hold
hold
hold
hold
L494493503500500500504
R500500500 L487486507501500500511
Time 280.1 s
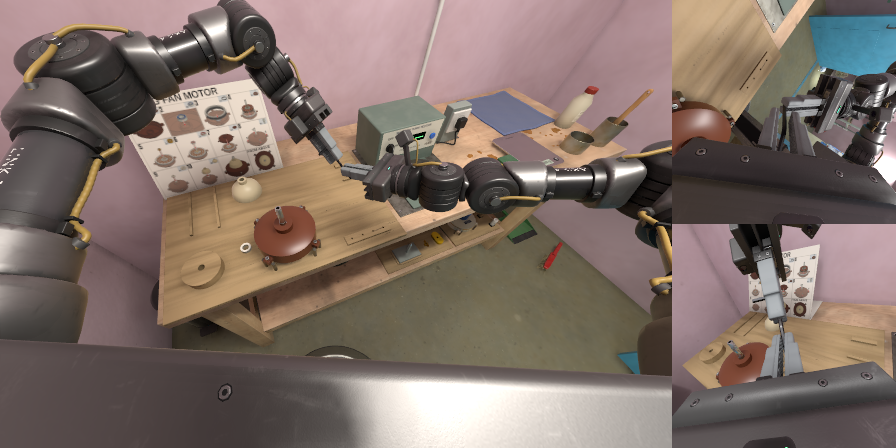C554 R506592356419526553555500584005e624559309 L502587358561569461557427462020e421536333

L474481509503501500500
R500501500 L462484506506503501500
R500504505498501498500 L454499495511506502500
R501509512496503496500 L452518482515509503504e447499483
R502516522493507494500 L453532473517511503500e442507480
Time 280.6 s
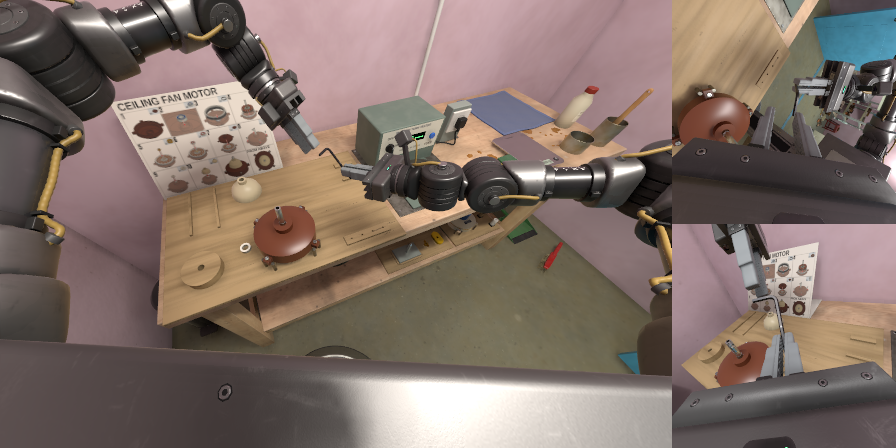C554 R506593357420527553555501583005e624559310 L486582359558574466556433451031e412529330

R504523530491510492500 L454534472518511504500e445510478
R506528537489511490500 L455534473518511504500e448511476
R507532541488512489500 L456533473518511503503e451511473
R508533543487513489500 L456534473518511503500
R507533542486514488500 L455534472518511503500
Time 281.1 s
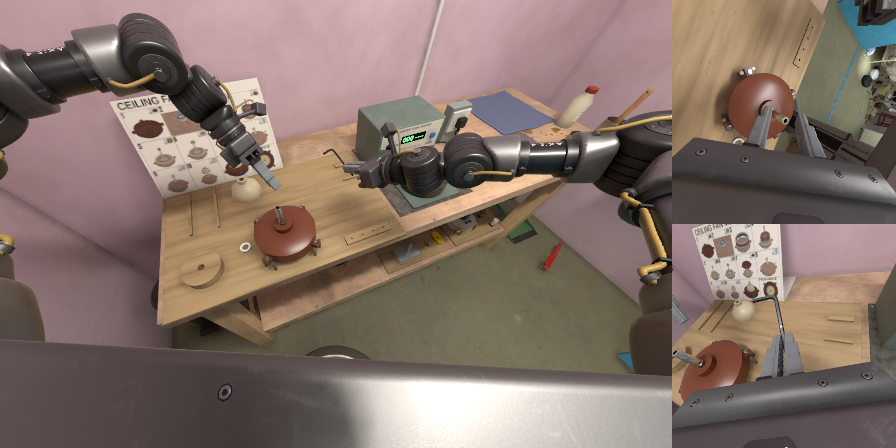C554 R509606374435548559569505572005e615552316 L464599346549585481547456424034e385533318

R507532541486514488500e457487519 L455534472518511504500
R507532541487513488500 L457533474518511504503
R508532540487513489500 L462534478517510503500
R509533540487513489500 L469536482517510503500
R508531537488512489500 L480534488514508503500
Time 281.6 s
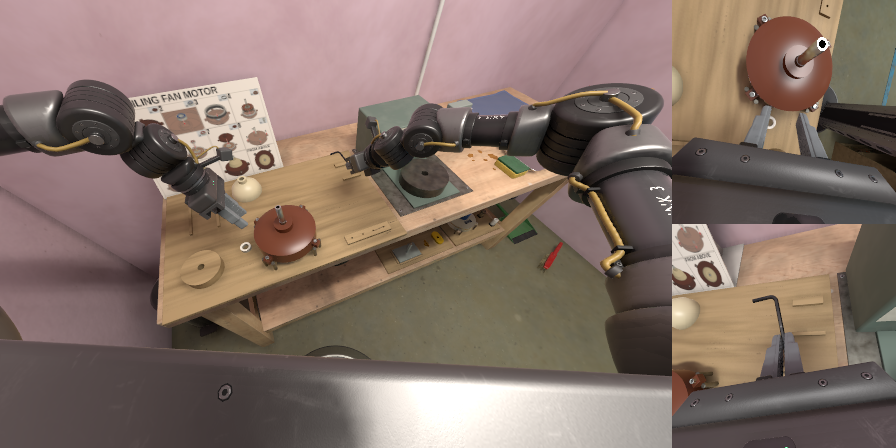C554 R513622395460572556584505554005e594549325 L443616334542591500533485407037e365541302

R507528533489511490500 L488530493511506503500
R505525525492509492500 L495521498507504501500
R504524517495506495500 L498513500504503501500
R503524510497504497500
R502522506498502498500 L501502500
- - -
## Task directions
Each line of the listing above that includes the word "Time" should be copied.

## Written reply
Time 280.1 s
Time 280.6 s
Time 281.1 s
Time 281.6 s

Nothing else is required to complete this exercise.